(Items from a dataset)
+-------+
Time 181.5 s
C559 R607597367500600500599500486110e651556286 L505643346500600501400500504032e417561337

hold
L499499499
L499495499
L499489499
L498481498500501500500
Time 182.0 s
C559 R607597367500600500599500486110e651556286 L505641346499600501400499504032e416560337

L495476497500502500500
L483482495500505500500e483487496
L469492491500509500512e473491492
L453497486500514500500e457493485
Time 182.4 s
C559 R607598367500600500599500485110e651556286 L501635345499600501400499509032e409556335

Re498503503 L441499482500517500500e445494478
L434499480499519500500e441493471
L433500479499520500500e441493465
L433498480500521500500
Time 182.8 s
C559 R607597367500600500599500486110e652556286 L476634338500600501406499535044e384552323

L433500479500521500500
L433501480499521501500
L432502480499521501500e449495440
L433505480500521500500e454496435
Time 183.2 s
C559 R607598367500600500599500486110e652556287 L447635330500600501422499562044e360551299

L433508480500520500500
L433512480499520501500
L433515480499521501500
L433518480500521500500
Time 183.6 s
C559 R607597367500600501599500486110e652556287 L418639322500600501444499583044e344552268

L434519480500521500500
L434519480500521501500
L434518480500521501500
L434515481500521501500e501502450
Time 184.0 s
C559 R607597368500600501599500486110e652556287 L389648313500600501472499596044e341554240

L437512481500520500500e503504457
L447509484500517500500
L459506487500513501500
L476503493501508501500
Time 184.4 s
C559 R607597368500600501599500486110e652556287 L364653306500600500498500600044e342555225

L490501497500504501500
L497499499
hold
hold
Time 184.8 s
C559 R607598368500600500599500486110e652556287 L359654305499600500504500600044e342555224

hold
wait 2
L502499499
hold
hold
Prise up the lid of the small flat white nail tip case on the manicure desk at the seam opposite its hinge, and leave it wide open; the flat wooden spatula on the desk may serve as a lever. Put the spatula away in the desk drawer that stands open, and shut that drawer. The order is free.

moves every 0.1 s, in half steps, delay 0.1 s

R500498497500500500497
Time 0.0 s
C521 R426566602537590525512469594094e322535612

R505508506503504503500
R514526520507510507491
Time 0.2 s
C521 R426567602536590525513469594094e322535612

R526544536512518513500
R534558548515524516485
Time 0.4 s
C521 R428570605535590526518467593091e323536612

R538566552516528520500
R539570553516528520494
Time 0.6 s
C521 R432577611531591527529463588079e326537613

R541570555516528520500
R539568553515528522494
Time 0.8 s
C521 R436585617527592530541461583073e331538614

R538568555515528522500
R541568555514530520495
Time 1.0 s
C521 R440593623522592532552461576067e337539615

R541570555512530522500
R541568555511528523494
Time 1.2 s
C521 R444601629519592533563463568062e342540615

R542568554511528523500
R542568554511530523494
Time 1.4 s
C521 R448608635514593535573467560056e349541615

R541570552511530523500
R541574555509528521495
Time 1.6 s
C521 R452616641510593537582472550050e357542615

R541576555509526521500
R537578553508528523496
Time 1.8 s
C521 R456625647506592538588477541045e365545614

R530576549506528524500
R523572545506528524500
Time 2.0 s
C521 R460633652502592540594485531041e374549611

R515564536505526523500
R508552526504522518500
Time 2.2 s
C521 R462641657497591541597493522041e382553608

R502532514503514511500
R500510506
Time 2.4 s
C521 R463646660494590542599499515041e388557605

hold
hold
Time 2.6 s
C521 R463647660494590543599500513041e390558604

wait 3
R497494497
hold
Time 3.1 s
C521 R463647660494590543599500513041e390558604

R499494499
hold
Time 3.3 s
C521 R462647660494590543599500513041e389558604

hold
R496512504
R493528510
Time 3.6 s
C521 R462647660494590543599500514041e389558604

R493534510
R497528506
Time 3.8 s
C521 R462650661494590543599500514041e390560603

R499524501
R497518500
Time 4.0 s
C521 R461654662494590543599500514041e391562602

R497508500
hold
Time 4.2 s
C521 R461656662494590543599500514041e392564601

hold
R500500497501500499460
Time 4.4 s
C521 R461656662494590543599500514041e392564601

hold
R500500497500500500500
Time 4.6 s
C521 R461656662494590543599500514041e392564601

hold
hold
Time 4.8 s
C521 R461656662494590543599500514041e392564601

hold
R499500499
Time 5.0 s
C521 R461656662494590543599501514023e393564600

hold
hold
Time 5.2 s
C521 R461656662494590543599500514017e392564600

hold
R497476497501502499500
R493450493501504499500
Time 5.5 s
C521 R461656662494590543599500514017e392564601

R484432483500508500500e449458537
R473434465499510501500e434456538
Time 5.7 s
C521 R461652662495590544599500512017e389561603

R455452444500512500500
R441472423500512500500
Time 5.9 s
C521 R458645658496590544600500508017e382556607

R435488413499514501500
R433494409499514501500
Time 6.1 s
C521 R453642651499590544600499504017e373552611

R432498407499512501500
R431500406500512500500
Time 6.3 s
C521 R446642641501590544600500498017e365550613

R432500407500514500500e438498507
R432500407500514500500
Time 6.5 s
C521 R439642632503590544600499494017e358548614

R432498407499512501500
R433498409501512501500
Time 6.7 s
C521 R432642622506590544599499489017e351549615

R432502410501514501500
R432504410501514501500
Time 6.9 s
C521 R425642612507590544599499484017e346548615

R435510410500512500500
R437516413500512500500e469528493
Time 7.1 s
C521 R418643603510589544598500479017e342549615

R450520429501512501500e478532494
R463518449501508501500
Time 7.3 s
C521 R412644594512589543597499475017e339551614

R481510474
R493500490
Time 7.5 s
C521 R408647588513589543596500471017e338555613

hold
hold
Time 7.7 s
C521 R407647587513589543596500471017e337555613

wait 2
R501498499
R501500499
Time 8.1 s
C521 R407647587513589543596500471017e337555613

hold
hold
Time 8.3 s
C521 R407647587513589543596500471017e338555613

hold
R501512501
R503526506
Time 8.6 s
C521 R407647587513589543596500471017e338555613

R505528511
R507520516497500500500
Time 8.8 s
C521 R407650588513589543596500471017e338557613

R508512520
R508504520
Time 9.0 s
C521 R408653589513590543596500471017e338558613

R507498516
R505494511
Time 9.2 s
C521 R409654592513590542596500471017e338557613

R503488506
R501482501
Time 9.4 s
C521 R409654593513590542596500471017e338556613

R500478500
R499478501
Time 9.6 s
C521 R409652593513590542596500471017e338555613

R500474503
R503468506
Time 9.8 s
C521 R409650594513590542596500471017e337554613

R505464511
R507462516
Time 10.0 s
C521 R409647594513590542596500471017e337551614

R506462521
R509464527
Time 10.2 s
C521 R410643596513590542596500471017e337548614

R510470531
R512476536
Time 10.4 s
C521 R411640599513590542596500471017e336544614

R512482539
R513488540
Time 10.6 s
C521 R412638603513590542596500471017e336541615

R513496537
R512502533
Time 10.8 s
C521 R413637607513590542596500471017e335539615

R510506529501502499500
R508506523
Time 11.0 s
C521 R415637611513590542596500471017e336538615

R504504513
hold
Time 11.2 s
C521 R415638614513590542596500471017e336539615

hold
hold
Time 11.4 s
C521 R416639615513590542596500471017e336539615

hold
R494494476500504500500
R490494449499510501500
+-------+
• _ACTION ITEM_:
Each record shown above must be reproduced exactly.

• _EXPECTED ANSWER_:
Time 181.5 s
C559 R607597367500600500599500486110e651556286 L505643346500600501400500504032e417561337

hold
L499499499
L499495499
L499489499
L498481498500501500500
Time 182.0 s
C559 R607597367500600500599500486110e651556286 L505641346499600501400499504032e416560337

L495476497500502500500
L483482495500505500500e483487496
L469492491500509500512e473491492
L453497486500514500500e457493485
Time 182.4 s
C559 R607598367500600500599500485110e651556286 L501635345499600501400499509032e409556335

Re498503503 L441499482500517500500e445494478
L434499480499519500500e441493471
L433500479499520500500e441493465
L433498480500521500500
Time 182.8 s
C559 R607597367500600500599500486110e652556286 L476634338500600501406499535044e384552323

L433500479500521500500
L433501480499521501500
L432502480499521501500e449495440
L433505480500521500500e454496435
Time 183.2 s
C559 R607598367500600500599500486110e652556287 L447635330500600501422499562044e360551299

L433508480500520500500
L433512480499520501500
L433515480499521501500
L433518480500521500500
Time 183.6 s
C559 R607597367500600501599500486110e652556287 L418639322500600501444499583044e344552268

L434519480500521500500
L434519480500521501500
L434518480500521501500
L434515481500521501500e501502450
Time 184.0 s
C559 R607597368500600501599500486110e652556287 L389648313500600501472499596044e341554240

L437512481500520500500e503504457
L447509484500517500500
L459506487500513501500
L476503493501508501500
Time 184.4 s
C559 R607597368500600501599500486110e652556287 L364653306500600500498500600044e342555225

L490501497500504501500
L497499499
hold
hold
Time 184.8 s
C559 R607598368500600500599500486110e652556287 L359654305499600500504500600044e342555224

hold
wait 2
L502499499
hold
hold
Prise up the lid of the small flat white nail tip case on the manicure desk at the seam opposite its hinge, and leave it wide open; the flat wooden spatula on the desk may serve as a lever. Put the spatula away in the desk drawer that stands open, and shut that drawer. The order is free.

moves every 0.1 s, in half steps, delay 0.1 s

R500498497500500500497
Time 0.0 s
C521 R426566602537590525512469594094e322535612

R505508506503504503500
R514526520507510507491
Time 0.2 s
C521 R426567602536590525513469594094e322535612

R526544536512518513500
R534558548515524516485
Time 0.4 s
C521 R428570605535590526518467593091e323536612

R538566552516528520500
R539570553516528520494
Time 0.6 s
C521 R432577611531591527529463588079e326537613

R541570555516528520500
R539568553515528522494
Time 0.8 s
C521 R436585617527592530541461583073e331538614

R538568555515528522500
R541568555514530520495
Time 1.0 s
C521 R440593623522592532552461576067e337539615

R541570555512530522500
R541568555511528523494
Time 1.2 s
C521 R444601629519592533563463568062e342540615

R542568554511528523500
R542568554511530523494
Time 1.4 s
C521 R448608635514593535573467560056e349541615

R541570552511530523500
R541574555509528521495
Time 1.6 s
C521 R452616641510593537582472550050e357542615

R541576555509526521500
R537578553508528523496
Time 1.8 s
C521 R456625647506592538588477541045e365545614

R530576549506528524500
R523572545506528524500
Time 2.0 s
C521 R460633652502592540594485531041e374549611

R515564536505526523500
R508552526504522518500
Time 2.2 s
C521 R462641657497591541597493522041e382553608

R502532514503514511500
R500510506
Time 2.4 s
C521 R463646660494590542599499515041e388557605

hold
hold
Time 2.6 s
C521 R463647660494590543599500513041e390558604

wait 3
R497494497
hold
Time 3.1 s
C521 R463647660494590543599500513041e390558604

R499494499
hold
Time 3.3 s
C521 R462647660494590543599500513041e389558604

hold
R496512504
R493528510
Time 3.6 s
C521 R462647660494590543599500514041e389558604

R493534510
R497528506
Time 3.8 s
C521 R462650661494590543599500514041e390560603

R499524501
R497518500
Time 4.0 s
C521 R461654662494590543599500514041e391562602

R497508500
hold
Time 4.2 s
C521 R461656662494590543599500514041e392564601

hold
R500500497501500499460
Time 4.4 s
C521 R461656662494590543599500514041e392564601

hold
R500500497500500500500
Time 4.6 s
C521 R461656662494590543599500514041e392564601

hold
hold
Time 4.8 s
C521 R461656662494590543599500514041e392564601

hold
R499500499
Time 5.0 s
C521 R461656662494590543599501514023e393564600

hold
hold
Time 5.2 s
C521 R461656662494590543599500514017e392564600

hold
R497476497501502499500
R493450493501504499500
Time 5.5 s
C521 R461656662494590543599500514017e392564601

R484432483500508500500e449458537
R473434465499510501500e434456538
Time 5.7 s
C521 R461652662495590544599500512017e389561603

R455452444500512500500
R441472423500512500500
Time 5.9 s
C521 R458645658496590544600500508017e382556607

R435488413499514501500
R433494409499514501500
Time 6.1 s
C521 R453642651499590544600499504017e373552611

R432498407499512501500
R431500406500512500500
Time 6.3 s
C521 R446642641501590544600500498017e365550613

R432500407500514500500e438498507
R432500407500514500500
Time 6.5 s
C521 R439642632503590544600499494017e358548614

R432498407499512501500
R433498409501512501500
Time 6.7 s
C521 R432642622506590544599499489017e351549615

R432502410501514501500
R432504410501514501500
Time 6.9 s
C521 R425642612507590544599499484017e346548615

R435510410500512500500
R437516413500512500500e469528493
Time 7.1 s
C521 R418643603510589544598500479017e342549615

R450520429501512501500e478532494
R463518449501508501500
Time 7.3 s
C521 R412644594512589543597499475017e339551614

R481510474
R493500490
Time 7.5 s
C521 R408647588513589543596500471017e338555613

hold
hold
Time 7.7 s
C521 R407647587513589543596500471017e337555613

wait 2
R501498499
R501500499
Time 8.1 s
C521 R407647587513589543596500471017e337555613

hold
hold
Time 8.3 s
C521 R407647587513589543596500471017e338555613

hold
R501512501
R503526506
Time 8.6 s
C521 R407647587513589543596500471017e338555613

R505528511
R507520516497500500500
Time 8.8 s
C521 R407650588513589543596500471017e338557613

R508512520
R508504520
Time 9.0 s
C521 R408653589513590543596500471017e338558613

R507498516
R505494511
Time 9.2 s
C521 R409654592513590542596500471017e338557613

R503488506
R501482501
Time 9.4 s
C521 R409654593513590542596500471017e338556613

R500478500
R499478501
Time 9.6 s
C521 R409652593513590542596500471017e338555613

R500474503
R503468506
Time 9.8 s
C521 R409650594513590542596500471017e337554613

R505464511
R507462516
Time 10.0 s
C521 R409647594513590542596500471017e337551614

R506462521
R509464527
Time 10.2 s
C521 R410643596513590542596500471017e337548614

R510470531
R512476536
Time 10.4 s
C521 R411640599513590542596500471017e336544614

R512482539
R513488540
Time 10.6 s
C521 R412638603513590542596500471017e336541615

R513496537
R512502533
Time 10.8 s
C521 R413637607513590542596500471017e335539615

R510506529501502499500
R508506523
Time 11.0 s
C521 R415637611513590542596500471017e336538615

R504504513
hold
Time 11.2 s
C521 R415638614513590542596500471017e336539615

hold
hold
Time 11.4 s
C521 R416639615513590542596500471017e336539615

hold
R494494476500504500500
R490494449499510501500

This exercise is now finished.